In the Shadow of the American Dream Read online




  In the Shadow of the American Dream

  The Diaries of David Wojnarowicz

  David Wojnarowicz

  Editor’s Note

  Of the thirty-one diaries excerpted here, this selection represents perhaps ten or fifteen percent of all the writing. I have organized the journals as chapters, with dates and a title when there is one. I have made some notes within the text in brackets. Some of the entries I have introduced with notations in italics if contextualizing seems useful. I have tried to keep footnotes to a minimum to avoid interrupting the experience of reading the entries fluently. For the most part David Wojnarowicz used first names only of the cast of characters in his life. The last names appear here only when he made a point of using them. Drawings and photographs, expecially photo booth strips, postcards and letters, labels and ticket stubs, receipts and notes of things to do—all these items were filed within each diary. Near the end of his life, the author intended these totemic notebooks for publication.

  Introduction

  This book of diary writings by David Wojnarowicz comes from over thirty journals he kept from age seventeen, one summer in 1971, until another summer, in 1991, a year before he died. In the first diary (he saved, that is; there were probably earlier ones that weren’t saved), David is on an Outward Bound expedition.
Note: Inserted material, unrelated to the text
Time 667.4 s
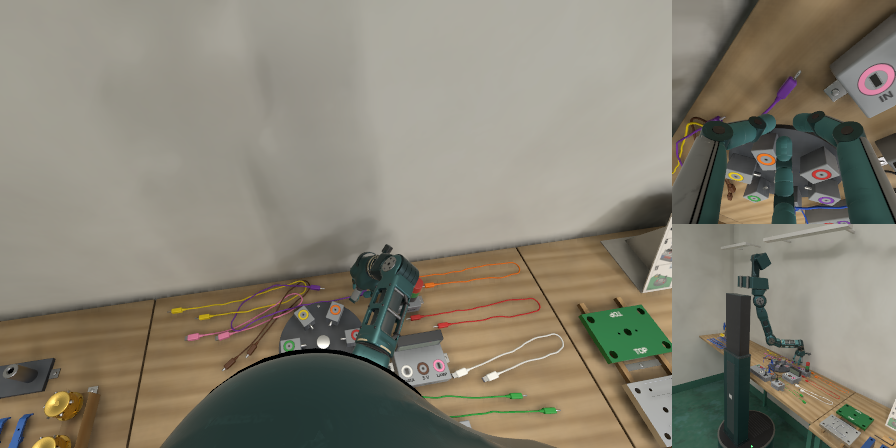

He has high hopes for solitude and discoveries in nature but is then thwarted by severe conditions and physical hardship. He is unable to endure the diet and isolation, and he desperately wishes to get off the island, to return to the city from which he had wished to escape. Strangely, the end of his life reads similarly. His health deteriorates, and he feels more and more isolated and alone. With anguish he describes himself “disappearing.” He realizes that, having gone through the experiences he has with AIDS and a culture that never deals honestly with death or dying, even if he were to survive, he would be filled with anger and hopelessness, anathemas to him. “I’m empty, other than of illness and dark thoughts. I want to die but I don’t want to die. There’s no answer right now” (August 1, 1991).

  Anyone who turned the pages of these diaries would make different selections than I did, so it is important to introduce this set of writings, made from thousands of pages, as very much my own assemblage. I decided to follow a number of threads throughout David’s journals that I believe are illustrative of the values he cherished, the struggles he endured, and the pleasures he sought.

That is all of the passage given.